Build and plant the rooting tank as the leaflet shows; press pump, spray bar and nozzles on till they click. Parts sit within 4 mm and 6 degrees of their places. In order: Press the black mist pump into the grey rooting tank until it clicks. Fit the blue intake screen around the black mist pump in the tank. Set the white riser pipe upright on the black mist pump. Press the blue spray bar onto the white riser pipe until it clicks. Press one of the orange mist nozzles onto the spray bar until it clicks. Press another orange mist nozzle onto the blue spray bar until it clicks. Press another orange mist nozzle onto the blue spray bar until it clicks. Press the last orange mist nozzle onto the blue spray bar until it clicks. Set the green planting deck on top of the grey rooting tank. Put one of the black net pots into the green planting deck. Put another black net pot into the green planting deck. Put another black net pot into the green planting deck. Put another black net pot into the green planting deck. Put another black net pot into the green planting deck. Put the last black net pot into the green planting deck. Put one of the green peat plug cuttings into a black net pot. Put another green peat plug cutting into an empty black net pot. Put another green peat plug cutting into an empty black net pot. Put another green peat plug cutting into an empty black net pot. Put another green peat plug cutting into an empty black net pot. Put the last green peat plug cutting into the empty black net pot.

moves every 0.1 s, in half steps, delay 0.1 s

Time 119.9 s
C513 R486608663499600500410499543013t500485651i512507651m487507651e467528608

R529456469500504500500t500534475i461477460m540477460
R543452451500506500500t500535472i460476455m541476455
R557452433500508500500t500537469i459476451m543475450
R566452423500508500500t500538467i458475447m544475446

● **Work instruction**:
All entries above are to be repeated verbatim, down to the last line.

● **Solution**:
Build and plant the rooting tank as the leaflet shows; press pump, spray bar and nozzles on till they click. Parts sit within 4 mm and 6 degrees of their places. In order: Press the black mist pump into the grey rooting tank until it clicks. Fit the blue intake screen around the black mist pump in the tank. Set the white riser pipe upright on the black mist pump. Press the blue spray bar onto the white riser pipe until it clicks. Press one of the orange mist nozzles onto the spray bar until it clicks. Press another orange mist nozzle onto the blue spray bar until it clicks. Press another orange mist nozzle onto the blue spray bar until it clicks. Press the last orange mist nozzle onto the blue spray bar until it clicks. Set the green planting deck on top of the grey rooting tank. Put one of the black net pots into the green planting deck. Put another black net pot into the green planting deck. Put another black net pot into the green planting deck. Put another black net pot into the green planting deck. Put another black net pot into the green planting deck. Put the last black net pot into the green planting deck. Put one of the green peat plug cuttings into a black net pot. Put another green peat plug cutting into an empty black net pot. Put another green peat plug cutting into an empty black net pot. Put another green peat plug cutting into an empty black net pot. Put another green peat plug cutting into an empty black net pot. Put the last green peat plug cutting into the empty black net pot.

moves every 0.1 s, in half steps, delay 0.1 s

Time 119.9 s
C513 R486608663499600500410499543013t500485651i512507651m487507651e467528608

R529456469500504500500t500534475i461477460m540477460
R543452451500506500500t500535472i460476455m541476455
R557452433500508500500t500537469i459476451m543475450
R566452423500508500500t500538467i458475447m544475446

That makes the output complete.